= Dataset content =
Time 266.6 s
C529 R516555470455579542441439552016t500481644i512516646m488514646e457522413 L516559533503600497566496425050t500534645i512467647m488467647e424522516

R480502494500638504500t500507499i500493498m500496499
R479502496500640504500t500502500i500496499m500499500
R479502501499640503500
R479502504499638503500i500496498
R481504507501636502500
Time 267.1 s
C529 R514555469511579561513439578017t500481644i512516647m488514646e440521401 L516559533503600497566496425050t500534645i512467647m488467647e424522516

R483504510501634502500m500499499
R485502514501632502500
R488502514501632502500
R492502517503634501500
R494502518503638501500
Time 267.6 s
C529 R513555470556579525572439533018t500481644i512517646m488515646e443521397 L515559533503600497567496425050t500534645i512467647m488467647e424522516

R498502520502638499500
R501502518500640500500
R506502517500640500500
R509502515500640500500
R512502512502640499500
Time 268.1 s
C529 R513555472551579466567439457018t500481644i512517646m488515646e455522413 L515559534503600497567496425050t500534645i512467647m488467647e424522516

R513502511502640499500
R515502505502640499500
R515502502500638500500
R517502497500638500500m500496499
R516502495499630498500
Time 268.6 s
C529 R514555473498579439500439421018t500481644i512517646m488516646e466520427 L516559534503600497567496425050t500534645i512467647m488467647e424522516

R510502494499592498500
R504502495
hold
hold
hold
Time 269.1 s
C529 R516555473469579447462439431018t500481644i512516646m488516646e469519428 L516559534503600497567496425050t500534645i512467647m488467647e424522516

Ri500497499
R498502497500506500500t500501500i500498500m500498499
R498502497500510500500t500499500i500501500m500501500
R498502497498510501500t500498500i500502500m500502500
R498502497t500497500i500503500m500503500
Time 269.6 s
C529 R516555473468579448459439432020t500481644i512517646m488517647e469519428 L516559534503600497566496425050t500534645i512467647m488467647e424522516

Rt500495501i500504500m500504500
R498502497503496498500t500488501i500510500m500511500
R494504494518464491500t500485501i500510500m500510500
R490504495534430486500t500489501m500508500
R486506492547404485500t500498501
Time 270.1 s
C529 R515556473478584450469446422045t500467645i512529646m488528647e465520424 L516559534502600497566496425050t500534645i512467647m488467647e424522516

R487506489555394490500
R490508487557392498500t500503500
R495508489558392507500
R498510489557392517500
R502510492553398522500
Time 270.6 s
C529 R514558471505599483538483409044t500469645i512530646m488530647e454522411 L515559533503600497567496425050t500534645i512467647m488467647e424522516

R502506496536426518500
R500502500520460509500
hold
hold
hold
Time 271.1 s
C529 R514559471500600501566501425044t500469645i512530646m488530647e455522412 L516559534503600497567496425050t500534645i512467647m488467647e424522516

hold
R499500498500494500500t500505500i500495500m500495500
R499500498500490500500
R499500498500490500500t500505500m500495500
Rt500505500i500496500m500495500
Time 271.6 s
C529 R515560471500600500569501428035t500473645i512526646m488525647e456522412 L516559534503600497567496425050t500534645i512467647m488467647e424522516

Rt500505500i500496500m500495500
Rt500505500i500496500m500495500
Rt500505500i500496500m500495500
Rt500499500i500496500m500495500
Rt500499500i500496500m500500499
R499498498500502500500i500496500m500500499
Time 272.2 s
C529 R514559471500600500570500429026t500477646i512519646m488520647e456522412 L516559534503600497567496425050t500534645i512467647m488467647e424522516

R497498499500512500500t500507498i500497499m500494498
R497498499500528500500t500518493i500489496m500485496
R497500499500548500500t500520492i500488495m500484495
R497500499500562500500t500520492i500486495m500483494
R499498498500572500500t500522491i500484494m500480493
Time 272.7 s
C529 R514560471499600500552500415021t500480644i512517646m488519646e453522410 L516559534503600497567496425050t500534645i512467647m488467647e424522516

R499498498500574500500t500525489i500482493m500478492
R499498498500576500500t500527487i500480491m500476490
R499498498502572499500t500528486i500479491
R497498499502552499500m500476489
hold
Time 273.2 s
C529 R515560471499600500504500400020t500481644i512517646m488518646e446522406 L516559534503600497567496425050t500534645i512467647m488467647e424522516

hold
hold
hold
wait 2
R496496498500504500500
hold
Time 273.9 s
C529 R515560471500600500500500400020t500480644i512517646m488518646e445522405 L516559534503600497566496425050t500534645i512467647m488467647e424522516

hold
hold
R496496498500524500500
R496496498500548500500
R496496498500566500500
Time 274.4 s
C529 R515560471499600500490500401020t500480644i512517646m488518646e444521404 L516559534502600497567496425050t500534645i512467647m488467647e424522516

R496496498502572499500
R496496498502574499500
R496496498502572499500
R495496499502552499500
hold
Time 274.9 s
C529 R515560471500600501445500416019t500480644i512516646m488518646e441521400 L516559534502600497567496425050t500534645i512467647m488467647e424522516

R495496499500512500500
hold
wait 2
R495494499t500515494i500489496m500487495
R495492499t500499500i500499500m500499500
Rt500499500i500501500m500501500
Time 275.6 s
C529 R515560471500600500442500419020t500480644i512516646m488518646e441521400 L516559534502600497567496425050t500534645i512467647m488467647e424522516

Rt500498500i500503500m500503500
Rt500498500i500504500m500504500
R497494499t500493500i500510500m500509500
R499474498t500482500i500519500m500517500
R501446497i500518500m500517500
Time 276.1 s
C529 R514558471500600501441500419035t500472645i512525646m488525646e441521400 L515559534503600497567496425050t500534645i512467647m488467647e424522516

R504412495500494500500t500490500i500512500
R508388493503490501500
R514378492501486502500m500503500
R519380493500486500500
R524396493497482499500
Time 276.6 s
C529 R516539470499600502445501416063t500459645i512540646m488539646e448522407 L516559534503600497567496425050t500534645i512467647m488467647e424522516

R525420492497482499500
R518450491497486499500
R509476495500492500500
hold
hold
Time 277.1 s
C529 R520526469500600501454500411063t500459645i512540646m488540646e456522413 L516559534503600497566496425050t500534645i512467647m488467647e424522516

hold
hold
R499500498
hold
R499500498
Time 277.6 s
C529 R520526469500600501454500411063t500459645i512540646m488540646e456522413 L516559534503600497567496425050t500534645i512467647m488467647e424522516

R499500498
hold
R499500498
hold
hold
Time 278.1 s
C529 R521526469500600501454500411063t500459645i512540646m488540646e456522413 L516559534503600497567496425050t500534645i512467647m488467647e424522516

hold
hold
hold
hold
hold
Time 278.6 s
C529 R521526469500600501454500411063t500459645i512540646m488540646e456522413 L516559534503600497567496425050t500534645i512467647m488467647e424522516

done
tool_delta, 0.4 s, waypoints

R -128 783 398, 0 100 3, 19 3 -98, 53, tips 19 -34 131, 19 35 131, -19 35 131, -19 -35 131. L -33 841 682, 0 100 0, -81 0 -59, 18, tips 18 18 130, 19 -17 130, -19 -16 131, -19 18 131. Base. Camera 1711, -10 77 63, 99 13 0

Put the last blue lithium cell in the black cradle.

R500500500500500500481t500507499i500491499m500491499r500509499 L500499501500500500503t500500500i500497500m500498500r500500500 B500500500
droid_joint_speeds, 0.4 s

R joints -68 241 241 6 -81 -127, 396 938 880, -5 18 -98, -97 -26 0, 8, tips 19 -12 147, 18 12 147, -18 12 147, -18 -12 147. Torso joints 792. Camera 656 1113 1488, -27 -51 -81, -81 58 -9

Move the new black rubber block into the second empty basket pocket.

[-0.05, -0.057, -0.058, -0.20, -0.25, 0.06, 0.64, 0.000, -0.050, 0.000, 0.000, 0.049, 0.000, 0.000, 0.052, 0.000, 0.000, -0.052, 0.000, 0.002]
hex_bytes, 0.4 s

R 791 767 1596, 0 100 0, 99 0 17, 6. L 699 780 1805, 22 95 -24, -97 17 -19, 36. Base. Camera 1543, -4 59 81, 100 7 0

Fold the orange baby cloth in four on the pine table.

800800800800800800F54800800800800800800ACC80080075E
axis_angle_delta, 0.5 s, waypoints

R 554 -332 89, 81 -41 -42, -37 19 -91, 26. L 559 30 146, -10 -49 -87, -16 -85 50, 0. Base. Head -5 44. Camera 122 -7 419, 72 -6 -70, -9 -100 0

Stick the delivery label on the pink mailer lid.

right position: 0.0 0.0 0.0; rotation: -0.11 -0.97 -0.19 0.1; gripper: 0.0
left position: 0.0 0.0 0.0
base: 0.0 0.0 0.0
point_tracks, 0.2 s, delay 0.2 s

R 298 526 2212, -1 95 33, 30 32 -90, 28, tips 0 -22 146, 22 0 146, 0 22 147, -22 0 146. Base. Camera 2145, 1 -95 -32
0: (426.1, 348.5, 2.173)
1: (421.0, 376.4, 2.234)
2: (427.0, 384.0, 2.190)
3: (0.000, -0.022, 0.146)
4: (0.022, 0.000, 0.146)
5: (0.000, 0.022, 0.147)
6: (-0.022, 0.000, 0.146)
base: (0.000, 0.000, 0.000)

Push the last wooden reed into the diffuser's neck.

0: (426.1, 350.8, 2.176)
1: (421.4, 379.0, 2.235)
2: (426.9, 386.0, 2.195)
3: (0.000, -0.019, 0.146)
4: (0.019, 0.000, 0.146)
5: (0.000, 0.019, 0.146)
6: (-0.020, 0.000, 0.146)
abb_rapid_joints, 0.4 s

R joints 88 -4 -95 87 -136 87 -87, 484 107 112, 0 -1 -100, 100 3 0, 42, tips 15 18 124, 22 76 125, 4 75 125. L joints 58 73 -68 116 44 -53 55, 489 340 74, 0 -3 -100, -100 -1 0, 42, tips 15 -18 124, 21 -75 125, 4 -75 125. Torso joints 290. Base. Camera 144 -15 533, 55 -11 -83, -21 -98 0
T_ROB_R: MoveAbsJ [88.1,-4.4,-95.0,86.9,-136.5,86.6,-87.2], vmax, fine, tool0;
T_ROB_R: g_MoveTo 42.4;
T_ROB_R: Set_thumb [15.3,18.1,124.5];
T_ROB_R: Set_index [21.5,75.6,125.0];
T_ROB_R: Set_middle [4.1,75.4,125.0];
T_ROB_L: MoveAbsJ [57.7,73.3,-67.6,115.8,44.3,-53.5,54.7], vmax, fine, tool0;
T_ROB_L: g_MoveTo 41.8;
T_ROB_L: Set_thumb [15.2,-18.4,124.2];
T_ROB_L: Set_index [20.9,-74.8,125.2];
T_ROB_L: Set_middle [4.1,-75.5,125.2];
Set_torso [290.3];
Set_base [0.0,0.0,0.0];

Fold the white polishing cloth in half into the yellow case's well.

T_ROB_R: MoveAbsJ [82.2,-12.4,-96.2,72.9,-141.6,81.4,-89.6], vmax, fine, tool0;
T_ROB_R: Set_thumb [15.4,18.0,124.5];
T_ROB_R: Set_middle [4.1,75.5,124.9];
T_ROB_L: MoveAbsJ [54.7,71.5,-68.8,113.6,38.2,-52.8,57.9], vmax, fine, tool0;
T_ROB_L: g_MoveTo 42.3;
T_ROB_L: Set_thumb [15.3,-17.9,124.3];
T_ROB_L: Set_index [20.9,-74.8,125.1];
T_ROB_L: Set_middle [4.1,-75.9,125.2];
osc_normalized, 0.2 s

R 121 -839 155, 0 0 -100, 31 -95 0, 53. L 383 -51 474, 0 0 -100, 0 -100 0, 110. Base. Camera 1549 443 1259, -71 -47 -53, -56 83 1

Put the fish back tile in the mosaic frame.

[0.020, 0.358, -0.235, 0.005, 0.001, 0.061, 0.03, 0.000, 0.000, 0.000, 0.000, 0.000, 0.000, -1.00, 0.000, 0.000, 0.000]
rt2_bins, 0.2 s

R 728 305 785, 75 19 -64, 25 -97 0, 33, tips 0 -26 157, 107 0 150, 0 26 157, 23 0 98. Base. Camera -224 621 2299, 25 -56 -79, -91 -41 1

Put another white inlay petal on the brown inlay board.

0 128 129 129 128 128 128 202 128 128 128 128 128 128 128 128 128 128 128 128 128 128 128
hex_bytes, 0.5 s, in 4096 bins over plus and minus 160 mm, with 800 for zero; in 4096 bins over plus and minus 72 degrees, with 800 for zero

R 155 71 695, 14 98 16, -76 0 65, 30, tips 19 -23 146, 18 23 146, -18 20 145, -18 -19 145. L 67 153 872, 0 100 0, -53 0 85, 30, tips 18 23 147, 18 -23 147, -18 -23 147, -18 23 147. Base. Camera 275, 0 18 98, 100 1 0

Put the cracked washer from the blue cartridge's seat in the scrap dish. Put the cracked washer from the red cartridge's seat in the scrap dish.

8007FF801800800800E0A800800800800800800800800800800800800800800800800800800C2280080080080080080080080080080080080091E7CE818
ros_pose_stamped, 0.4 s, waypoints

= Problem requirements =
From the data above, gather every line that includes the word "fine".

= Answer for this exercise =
T_ROB_R: MoveAbsJ [88.1,-4.4,-95.0,86.9,-136.5,86.6,-87.2], vmax, fine, tool0;
T_ROB_L: MoveAbsJ [57.7,73.3,-67.6,115.8,44.3,-53.5,54.7], vmax, fine, tool0;
T_ROB_R: MoveAbsJ [82.2,-12.4,-96.2,72.9,-141.6,81.4,-89.6], vmax, fine, tool0;
T_ROB_L: MoveAbsJ [54.7,71.5,-68.8,113.6,38.2,-52.8,57.9], vmax, fine, tool0;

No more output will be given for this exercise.